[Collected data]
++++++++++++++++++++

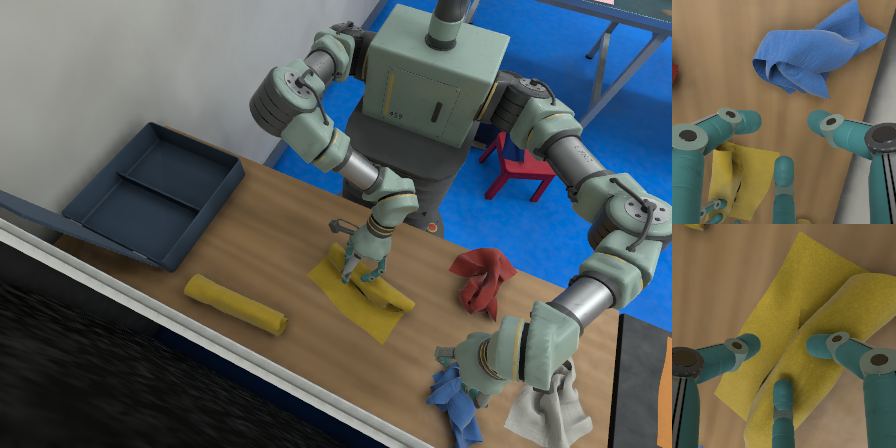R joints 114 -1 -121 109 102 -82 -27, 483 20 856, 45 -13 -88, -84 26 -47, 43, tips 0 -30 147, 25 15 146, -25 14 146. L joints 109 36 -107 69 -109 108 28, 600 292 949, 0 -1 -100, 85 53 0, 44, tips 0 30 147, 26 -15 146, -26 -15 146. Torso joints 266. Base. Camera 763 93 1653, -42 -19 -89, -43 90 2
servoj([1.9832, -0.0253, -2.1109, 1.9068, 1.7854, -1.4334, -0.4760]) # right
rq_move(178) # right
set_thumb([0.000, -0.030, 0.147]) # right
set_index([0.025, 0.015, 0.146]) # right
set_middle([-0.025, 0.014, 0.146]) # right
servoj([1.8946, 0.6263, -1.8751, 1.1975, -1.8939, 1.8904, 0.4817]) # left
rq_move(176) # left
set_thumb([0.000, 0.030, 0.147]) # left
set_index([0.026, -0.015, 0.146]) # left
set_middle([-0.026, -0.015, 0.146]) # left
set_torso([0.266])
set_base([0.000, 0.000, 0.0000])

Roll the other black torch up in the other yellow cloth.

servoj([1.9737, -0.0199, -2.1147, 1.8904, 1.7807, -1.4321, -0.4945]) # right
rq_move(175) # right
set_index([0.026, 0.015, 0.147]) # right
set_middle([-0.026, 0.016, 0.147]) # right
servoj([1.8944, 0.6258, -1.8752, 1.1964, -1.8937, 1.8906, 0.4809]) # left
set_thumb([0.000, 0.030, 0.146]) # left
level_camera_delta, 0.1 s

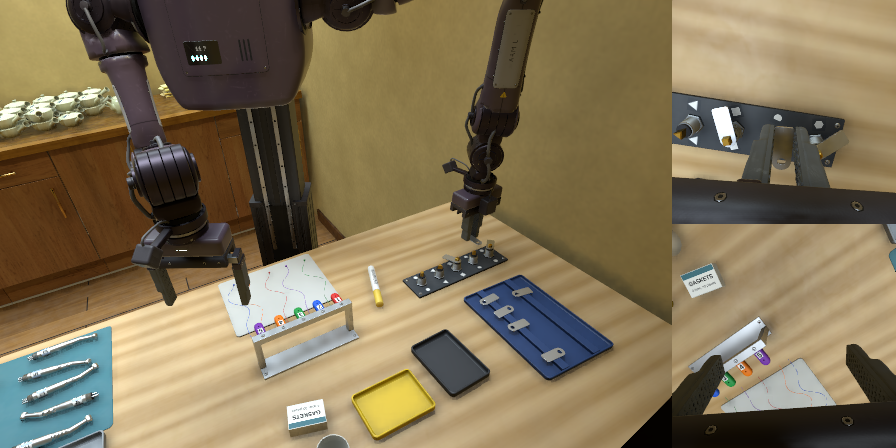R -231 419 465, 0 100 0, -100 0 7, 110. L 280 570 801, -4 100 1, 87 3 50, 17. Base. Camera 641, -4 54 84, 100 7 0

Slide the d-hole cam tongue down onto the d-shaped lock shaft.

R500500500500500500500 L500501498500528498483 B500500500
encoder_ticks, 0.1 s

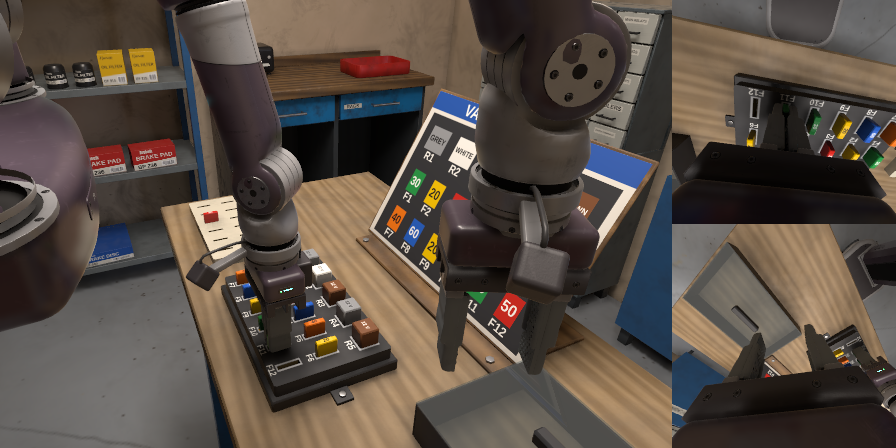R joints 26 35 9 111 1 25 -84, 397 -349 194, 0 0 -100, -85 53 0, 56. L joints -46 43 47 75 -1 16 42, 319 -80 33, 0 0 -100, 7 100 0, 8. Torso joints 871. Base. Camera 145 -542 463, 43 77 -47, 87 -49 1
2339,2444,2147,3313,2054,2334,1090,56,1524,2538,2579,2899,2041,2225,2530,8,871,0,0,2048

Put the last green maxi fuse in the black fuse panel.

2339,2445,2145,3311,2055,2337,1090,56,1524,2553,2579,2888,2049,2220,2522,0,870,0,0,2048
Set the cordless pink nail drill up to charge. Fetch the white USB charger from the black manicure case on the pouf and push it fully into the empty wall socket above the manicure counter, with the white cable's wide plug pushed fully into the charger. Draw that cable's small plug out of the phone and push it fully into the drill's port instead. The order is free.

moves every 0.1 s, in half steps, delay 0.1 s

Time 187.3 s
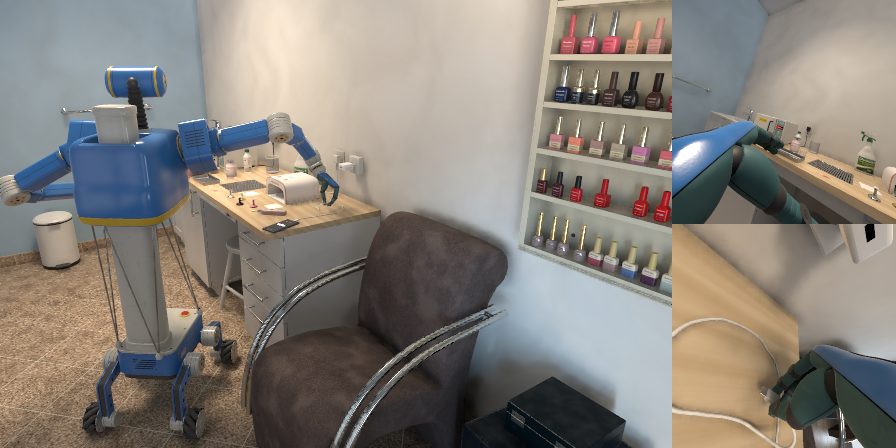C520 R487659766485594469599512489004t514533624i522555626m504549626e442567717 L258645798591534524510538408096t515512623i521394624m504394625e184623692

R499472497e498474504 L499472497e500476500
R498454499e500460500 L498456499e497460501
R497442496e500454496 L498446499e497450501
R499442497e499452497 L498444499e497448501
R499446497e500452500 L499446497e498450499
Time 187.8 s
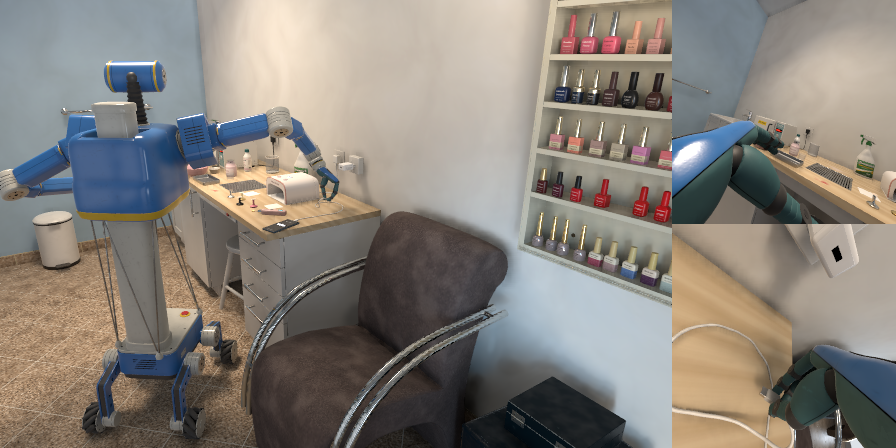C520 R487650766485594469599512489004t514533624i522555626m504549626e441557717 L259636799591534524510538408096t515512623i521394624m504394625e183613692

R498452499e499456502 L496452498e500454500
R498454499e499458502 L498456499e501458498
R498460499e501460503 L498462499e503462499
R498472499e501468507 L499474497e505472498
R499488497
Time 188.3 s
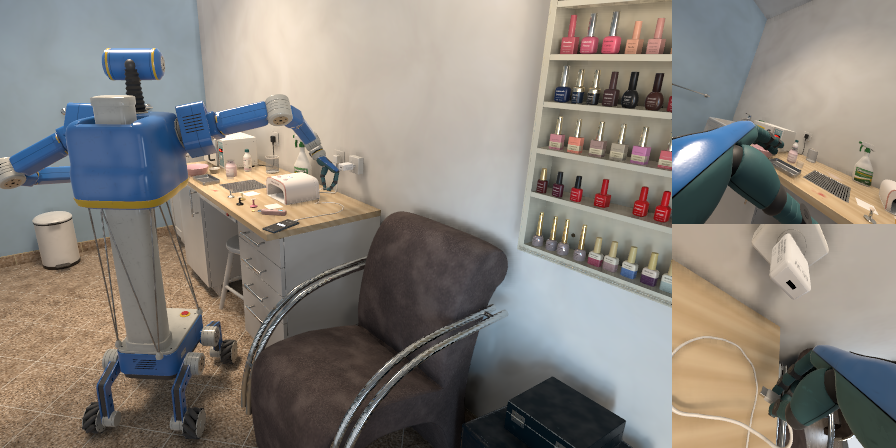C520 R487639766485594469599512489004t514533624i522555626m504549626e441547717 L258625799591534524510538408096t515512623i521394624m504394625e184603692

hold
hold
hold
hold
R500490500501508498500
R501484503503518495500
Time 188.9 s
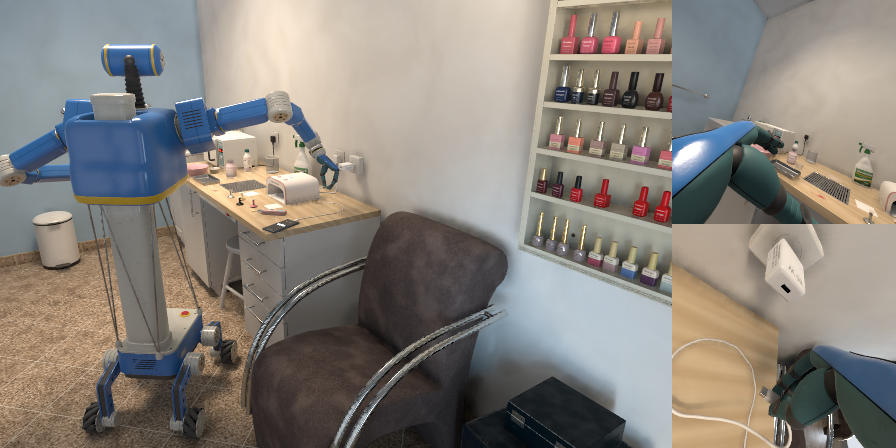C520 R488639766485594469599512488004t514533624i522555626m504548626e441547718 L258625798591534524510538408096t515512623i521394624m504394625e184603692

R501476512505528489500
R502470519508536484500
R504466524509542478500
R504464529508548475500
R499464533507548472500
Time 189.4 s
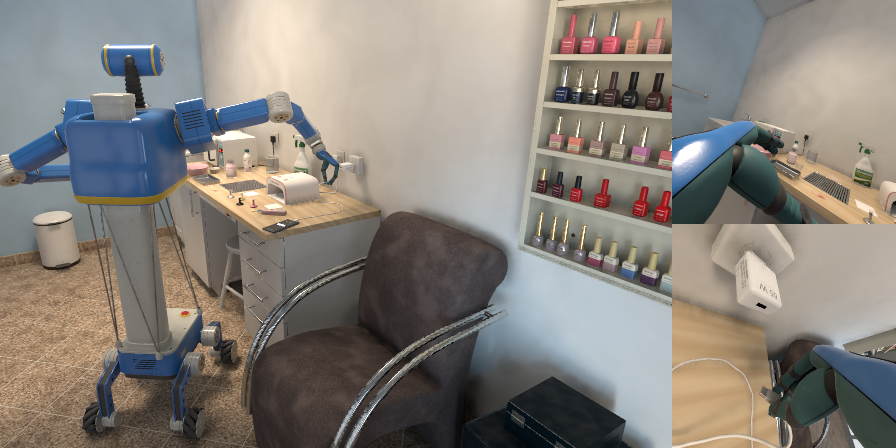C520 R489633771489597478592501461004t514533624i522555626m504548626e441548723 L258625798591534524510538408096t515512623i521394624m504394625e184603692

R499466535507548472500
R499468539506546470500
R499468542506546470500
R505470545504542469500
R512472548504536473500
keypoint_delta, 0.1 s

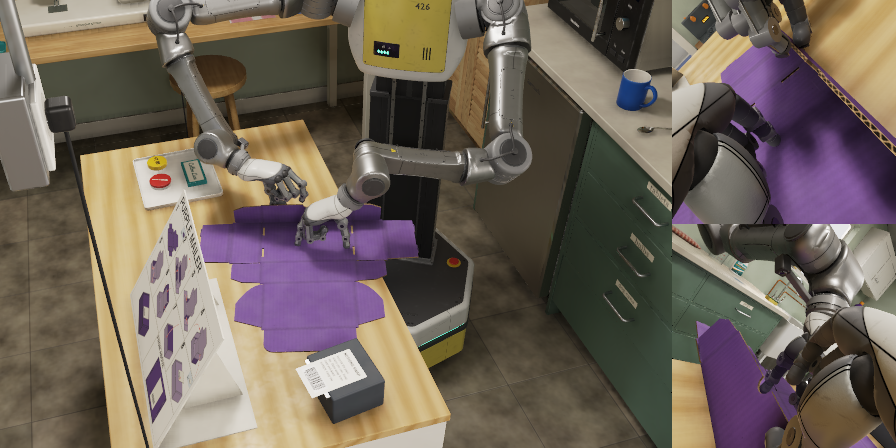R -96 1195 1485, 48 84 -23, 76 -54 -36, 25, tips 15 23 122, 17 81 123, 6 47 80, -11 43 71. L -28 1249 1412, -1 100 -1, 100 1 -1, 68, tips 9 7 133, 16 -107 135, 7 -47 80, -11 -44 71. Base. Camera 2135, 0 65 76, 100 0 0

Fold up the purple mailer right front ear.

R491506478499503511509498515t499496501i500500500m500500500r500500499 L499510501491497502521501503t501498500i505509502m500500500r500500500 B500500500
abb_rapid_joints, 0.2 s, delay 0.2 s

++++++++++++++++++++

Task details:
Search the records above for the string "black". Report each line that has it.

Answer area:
Roll the other black torch up in the other yellow cloth.
Put the last green maxi fuse in the black fuse panel.
Set the cordless pink nail drill up to charge. Fetch the white USB charger from the black manicure case on the pouf and push it fully into the empty wall socket above the manicure counter, with the white cable's wide plug pushed fully into the charger. Draw that cable's small plug out of the phone and push it fully into the drill's port instead. The order is free.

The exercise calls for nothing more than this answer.